Stokeleigh Camp, Leigh Woods, Bristol
Grid Reference: ST 5595 7328
Overview of Activities
The site selected for the survey was an Iron Age hillfort in Leigh Woods: Stokeleigh Camp (ST558733). Although the ramparts have mostly been cleared of tree cover, the site is still surrounded by trees, which made finding a suitable benchmark, to tie it to the national grid, tricky. Therefore a divorced survey was proposed and meant that we could concentrate on the surveying techniques within our own site grid without worrying about the exact location. The site grid was set in such a way that the origin was 1000, 1000 (to avoid the need for negative numbers).

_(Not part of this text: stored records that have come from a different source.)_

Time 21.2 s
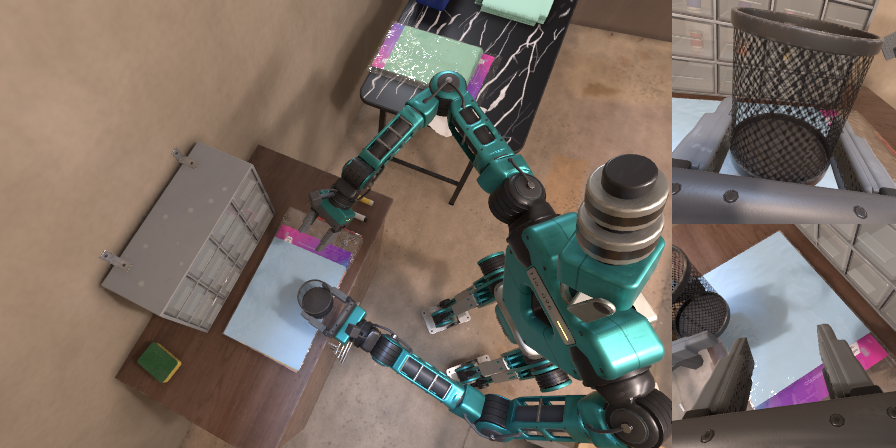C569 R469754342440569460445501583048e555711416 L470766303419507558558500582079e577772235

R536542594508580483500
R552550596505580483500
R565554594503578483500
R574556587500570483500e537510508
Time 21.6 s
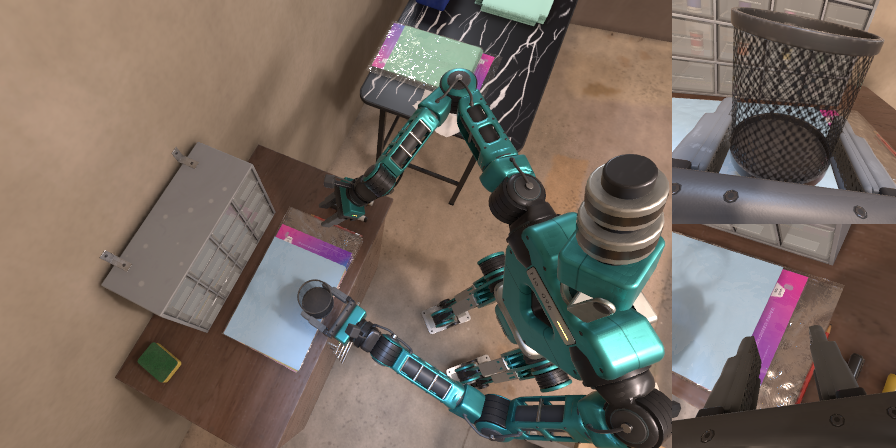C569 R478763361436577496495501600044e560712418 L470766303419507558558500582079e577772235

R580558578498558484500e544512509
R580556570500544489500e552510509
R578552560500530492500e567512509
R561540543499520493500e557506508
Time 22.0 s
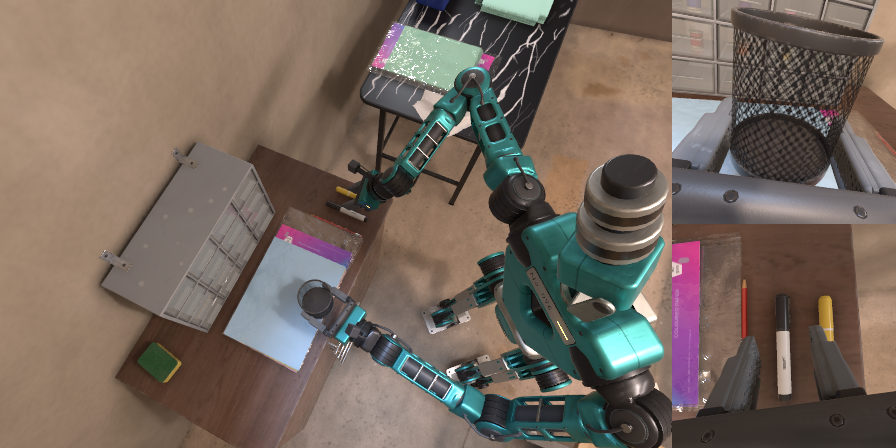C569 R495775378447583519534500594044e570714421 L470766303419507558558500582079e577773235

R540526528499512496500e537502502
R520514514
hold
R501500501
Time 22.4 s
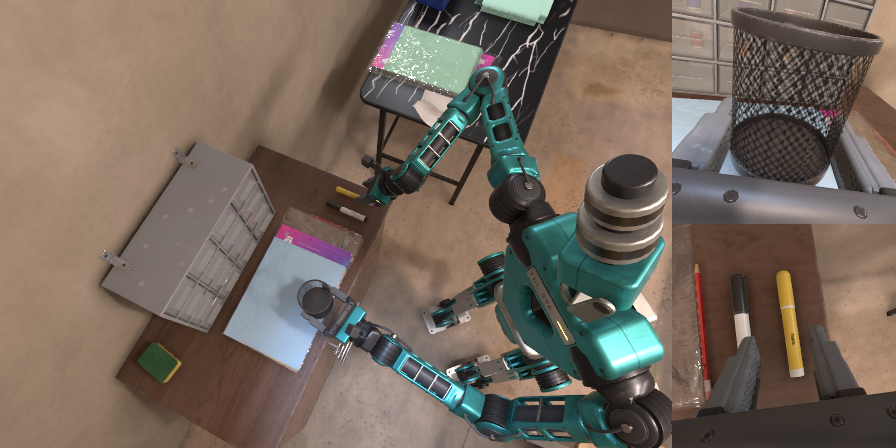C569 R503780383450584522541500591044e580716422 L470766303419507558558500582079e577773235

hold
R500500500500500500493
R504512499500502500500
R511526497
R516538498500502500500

We had already prepared the drawing boards with centimetre grid paper and a layer of Permatrace over the top.
We started by performing a reconnaissance of the site: walking the length of the ramparts to judge which parts would be suitable for the surveying exercise. We were slightly limited in our choice due to the equipment, as to record the rampart via offsetting techniques would have required us to be able to hold the tape level at the highest point of the bank, and that would not have been possible in some places due to the height of the bank.
We therefore selected an area at the modern entrance to the site as having both interesting lumps and bumps to look at, and also a slightly lower bank that could be reached with a horizontal tape held at the top of a ranging pole.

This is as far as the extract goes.